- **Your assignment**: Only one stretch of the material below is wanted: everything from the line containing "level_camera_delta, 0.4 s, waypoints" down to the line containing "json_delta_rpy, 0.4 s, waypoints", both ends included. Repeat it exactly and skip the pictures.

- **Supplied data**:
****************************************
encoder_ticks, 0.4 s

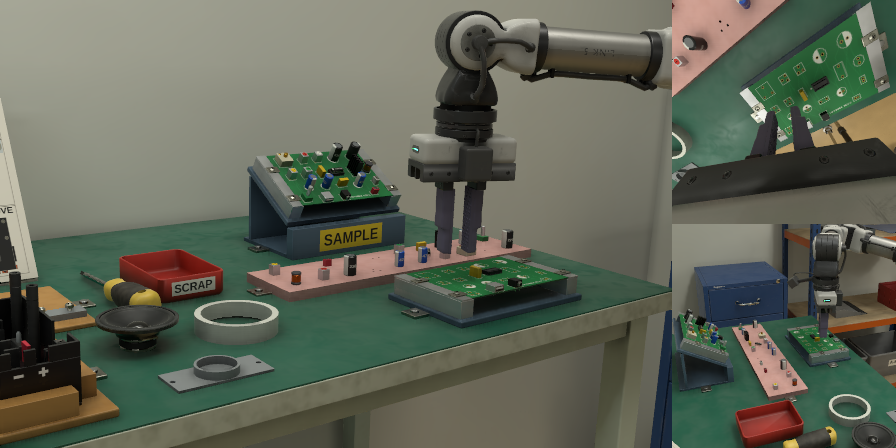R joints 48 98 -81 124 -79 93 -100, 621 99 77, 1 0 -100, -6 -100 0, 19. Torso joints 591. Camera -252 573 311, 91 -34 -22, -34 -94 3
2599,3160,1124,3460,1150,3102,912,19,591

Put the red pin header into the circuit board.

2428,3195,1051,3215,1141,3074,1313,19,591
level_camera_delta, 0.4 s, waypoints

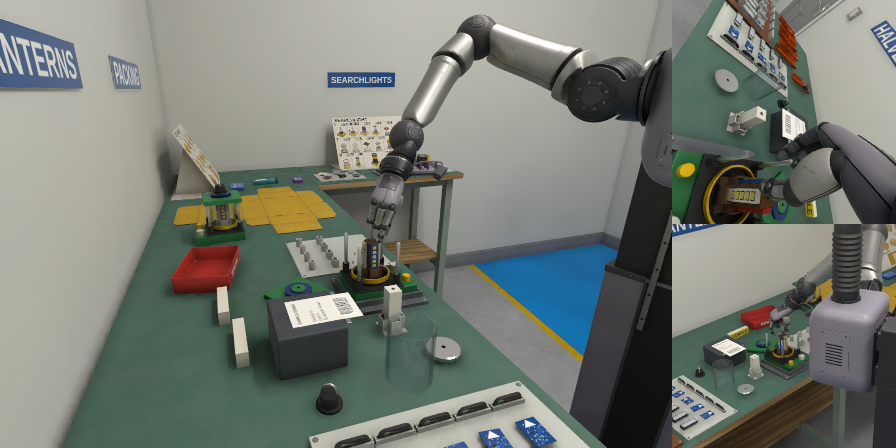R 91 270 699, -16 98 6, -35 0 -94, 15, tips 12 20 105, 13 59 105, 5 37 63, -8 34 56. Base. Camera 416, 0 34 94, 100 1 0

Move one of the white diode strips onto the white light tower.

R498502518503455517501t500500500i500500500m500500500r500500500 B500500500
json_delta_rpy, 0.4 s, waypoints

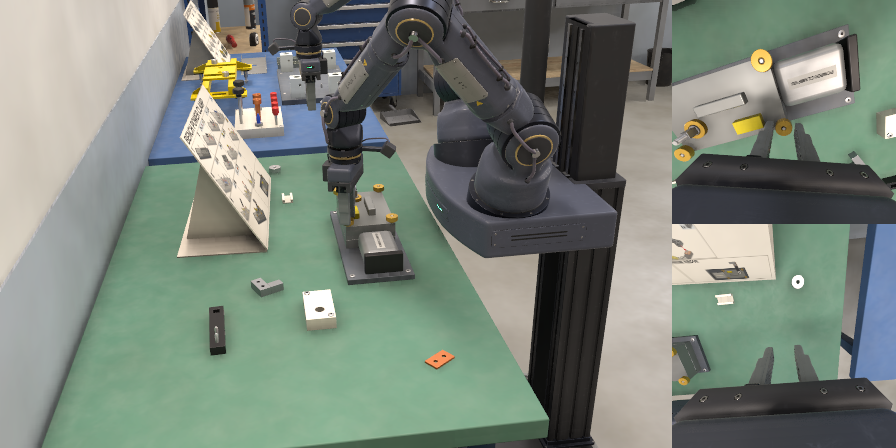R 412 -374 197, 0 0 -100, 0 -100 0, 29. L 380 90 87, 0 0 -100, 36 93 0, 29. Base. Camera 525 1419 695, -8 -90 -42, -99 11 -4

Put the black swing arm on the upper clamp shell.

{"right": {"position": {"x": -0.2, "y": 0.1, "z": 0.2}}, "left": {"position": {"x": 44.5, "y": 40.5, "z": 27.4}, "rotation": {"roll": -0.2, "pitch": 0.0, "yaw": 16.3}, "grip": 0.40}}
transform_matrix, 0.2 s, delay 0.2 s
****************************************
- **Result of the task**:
level_camera_delta, 0.4 s, waypoints

R 91 270 699, -16 98 6, -35 0 -94, 15, tips 12 20 105, 13 59 105, 5 37 63, -8 34 56. Base. Camera 416, 0 34 94, 100 1 0

Move one of the white diode strips onto the white light tower.

R498502518503455517501t500500500i500500500m500500500r500500500 B500500500
json_delta_rpy, 0.4 s, waypoints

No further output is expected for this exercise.